PROJECT SUMMARY/ABSTRACT Background: Metastasis in distant organs years after treatment is the primary cause of cancer death. Late progression occurs through the reactivation of dormant tumor cells that disseminated early in the disease. To date, no therapy has been designed to target those cells and the lack of understanding on their biology prevents the development of selective strategies to kill them. We aim to gain molecular insight into the gene regulatory signature of the cancer dormancy state and use this information to devise a dormant cancer cell biosensor that will allow us to identify, profile, and genetically manipulate them in vivo. Hypothesis: We hypothesize that the application of intersectional genetics tools to define the unique transcriptional profile of dormant cells will reveal vulnerabilities that could be exploited to eliminate those cells. Specific Aims: Aim 1. To obtain and validate the enhancer activity profiles of dormant cancer cells in an in vivo context Aim 2. To develop a dormant cancer cell biosensor and test its in vivo potential to selectively identify dormant cancer cells. Study design/Methods: To increase the specificity of dormant cancer cell identification in vivo, reduce side- effects on non-target normal cells, and allow the systematization of the generation of dormant cell-specific biosensors and its downstream applications, such as targeted cell ablation therapies, we propose to develop a new dormant cell biosensor that bypasses cell-surface marker requirements distinguishing them instead via intracellular properties that can be harnessed to allow the precise and exclusive genetic manipulation of these cells within the body. We will validate our biosensor in vivo by using cellular dormancy models and intravital two- photon microscopy. Relevance: The mechanisms of cancer cell dormancy are poorly understood, hence the options available for their targeted treatment to prevent metastasis are limited. Here, we propose to use state-of-the-art genomic activity profiling technology to gain molecular insight into the genetic program that defines the cancer dormancy state in vivo. We will then couple our unique computational and synthetic biology know-how to define unique signatures of the dormancy program to engineer genetic sensors that can be systemically-delivered into the body to find dormant cancer cells. With this strategy, we hope to develop strategies to eliminate metastatic dormant cells, the source of metastasis.

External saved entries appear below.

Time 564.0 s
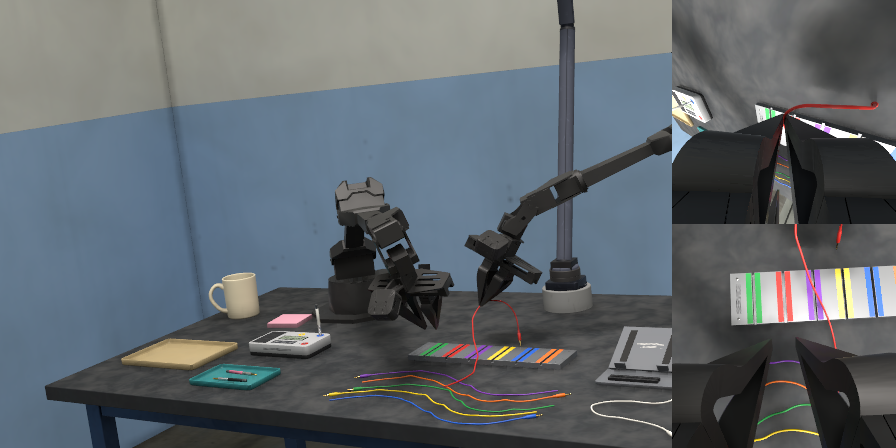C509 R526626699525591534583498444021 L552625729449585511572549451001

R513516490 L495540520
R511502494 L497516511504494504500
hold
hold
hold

项目概要/摘要背景：治疗后数年远处器官转移是癌症死亡的主要原因。晚的进展是通过疾病早期传播的休眠肿瘤细胞的重新激活而发生的。到迄今为止，还没有针对这些细胞设计治疗方法，并且缺乏对其生物学的了解，阻碍了对这些细胞的研究。制定选择性策略来杀死它们。我们的目标是从分子角度深入了解基因调控癌症休眠状态的特征，并利用该信息设计一种休眠癌细胞生物传感器将使我们能够在体内识别、分析和基因操纵它们。假设：我们假设应用交叉遗传学工具来定义独特的休眠细胞的转录谱将揭示可用于消除这些细胞的漏洞。具体目标：目标 1. 获得并验证体内休眠癌细胞的增强子活性谱目标 2. 开发休眠癌细胞生物传感器并测试其体内选择性识别潜力休眠的癌细胞。研究设计/方法：提高体内休眠癌细胞识别的特异性，减少副作用对非靶正常细胞的影响，并允许休眠细胞特异性生成的系统化生物传感器及其下游应用，例如靶向细胞消融疗法，我们建议开发一种新的休眠细胞生物传感器绕过细胞表面标记要求，而是通过细胞内特性可用于对这些特性进行精确且独特的遗传操作体内的细胞。我们将通过使用细胞休眠模型和活体内两种方法在体内验证我们的生物传感器光子显微镜。相关性：对癌细胞休眠的机制知之甚少，因此可用的选择他们预防转移的针对性治疗是有限的。在这里，我们建议使用最先进的基因组活动分析技术可从分子角度深入了解定义癌症休眠的遗传程序体内状态。然后，我们将结合我们独特的计算和合成生物学知识来定义独特的休眠程序的签名，用于设计可以系统地输送到体内的基因传感器寻找休眠的癌细胞。通过这一策略，我们希望制定消除转移休眠的策略细胞，转移的源头。